How to find contigious elements in a 2D array using C

You have a 2D array. The usual way to traverse it, is be double for loop.
The usual order will be this:
1st row – 1st column
1st row – 2nd column
..
1st row – last column
2nd row – 1st column

last row – last column

Assume you are using the order described above, you may want to do something like this:

Every time you find a land bit, explore the array at the right, upper, right-upper, right-bottom and at the bottom of this position (the other directions are visited before this step) and find the max length of contigius zeros.

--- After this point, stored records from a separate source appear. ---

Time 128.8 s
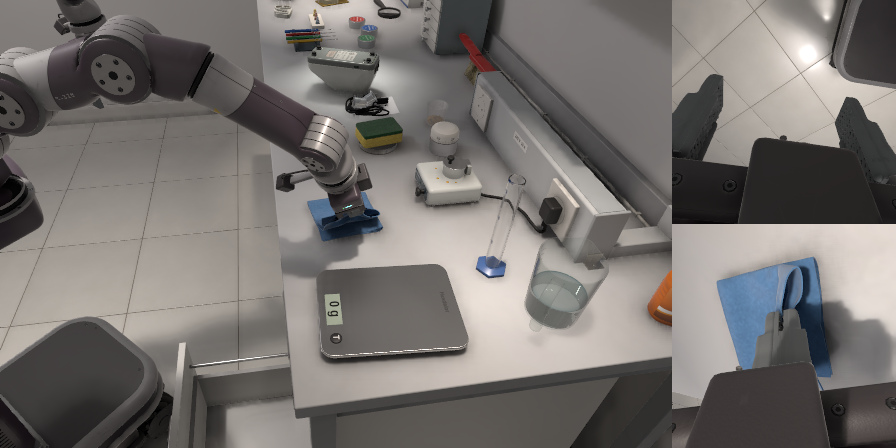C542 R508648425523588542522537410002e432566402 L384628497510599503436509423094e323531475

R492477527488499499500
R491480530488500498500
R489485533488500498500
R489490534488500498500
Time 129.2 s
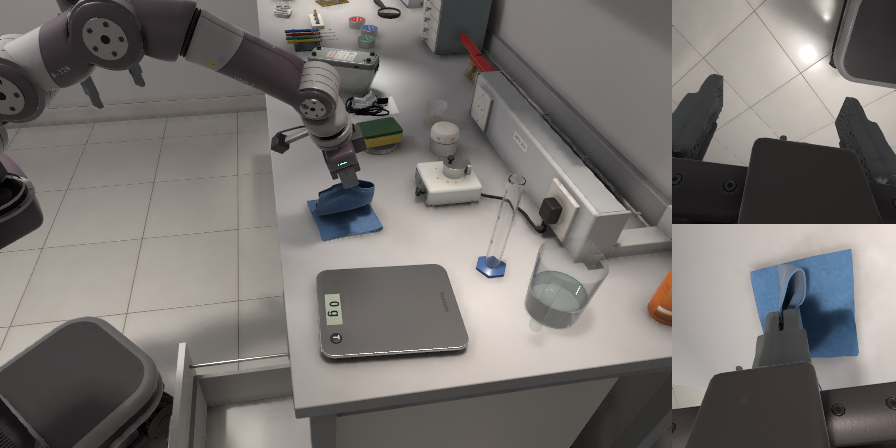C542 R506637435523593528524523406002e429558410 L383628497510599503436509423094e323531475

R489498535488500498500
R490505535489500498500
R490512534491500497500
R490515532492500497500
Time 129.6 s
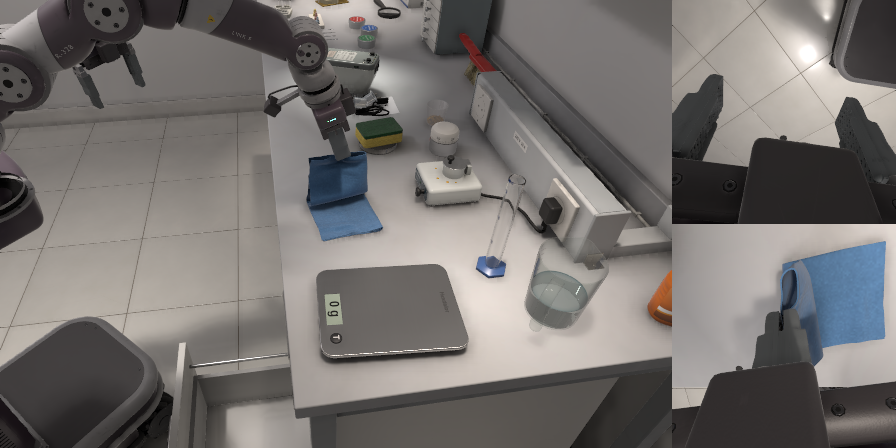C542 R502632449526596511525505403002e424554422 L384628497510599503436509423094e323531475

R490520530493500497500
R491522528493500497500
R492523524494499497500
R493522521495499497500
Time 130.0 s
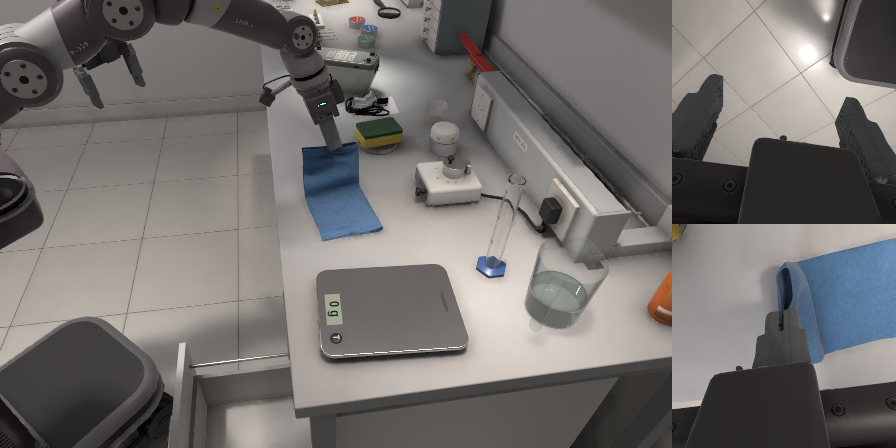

Here is very naive example:

#include <stdio.h>

int main() {
  const int N = 4;
  const int M = 5;

  int a[4][5] =
  {
    { 1, 0, 0, 0, 0},
    { 0, 0, 1, 1, 0},
    { 0, 1, 0, 0, 0},
    { 0, 0, 0, 0, 0}
  };

  /* A naive implementation, which can optimized.
   * Some initializations are not needed.
   */

  int i, j, k, z, len;
  int max_len = -1;

  // traverse the array in the order described before
  for(i = 0 ; i < N ; ++i)
  {
    for(j = 0 ; j < M ; ++j)
    {
      /* Land bit found! Explore the array in the needed directions. */
      if(a[i][j] == 0) {

        // remember where we start from
        k = i;
        z = j;
        len = 0;
        // search right
        // while we are inside the limits of the array
        // (here we need to check only the columns, since
        // we move to the right)
        while(z < M) {
          // and we find land bits
          if(a[k][z++] == 0)
            len++; // increase the current length
          else     // we want contiguous land bits
            break; // we found a water bit, so break this loop
        }

        // is the current length better than the current found?
        if(len > max_len)
          max_len = len; // yes, so update max_len


        // return back to initial cell we started from
        k = i;
        z = j;
        len = 0;
        // search down
        while(k < N) {
          if(a[k++][z] == 0)
            len++;
          else
            break;
        }
        if(len > max_len)
          max_len = len;

        k = i;
        z = j;
        len = 0;
        // search right and down
        while(k < N && z < M) {
          if(a[k++][z++] == 0)
            len++;
          else
            break;
        }
        if(len > max_len)
          max_len = len;

        k = i;
        z = j;
        len = 0;
        // search upper
        while(k >= 0) {
          if(a[k--][z] == 0)
            len++;
          else
            break;
        }
        if(len > max_len)
          max_len = len;

        k = i;
        z = j;
        len = 0;
        // search upper and right
        while(k >= 0 && z < M) {
          if(a[k++][z++] == 0)
            len++;
          else
            break;
        }
        if(len > max_len)
          max_len = len;
      }
    }
  }

  printf("max_length = %d\n", max_len);

  return 0;
}

After understanding the naive approach, try to see where your approach misses. Use a paper and try with smaller examples. This site is not just for debugging. 🙂

[EDIT]

As Floris mentioned, this example assumes that the land is a straight line, in any direction.

Based on the answer of Floris, in order to get it work for the U shaped land, you need to modify your countC like this:

else
{
    input2[x][y]=2;
    return 1+countC(input2,x-1,y,r1,c1)+
        countC(input2,x+1,y,r1,c1)+
        countC(input2,x,y-1,r1,c1)+
        countC(input2,x,y+1,r1,c1)+
        countC(input2,x+1,y+1,r1,c1)+
        countC(input2,x+1,y-1,r1,c1)+
        countC(input2,x-1,y+1,r1,c1)+
        countC(input2,x-1,y-1,r1,c1);
}

as you can see, you would need to go into diagonals too.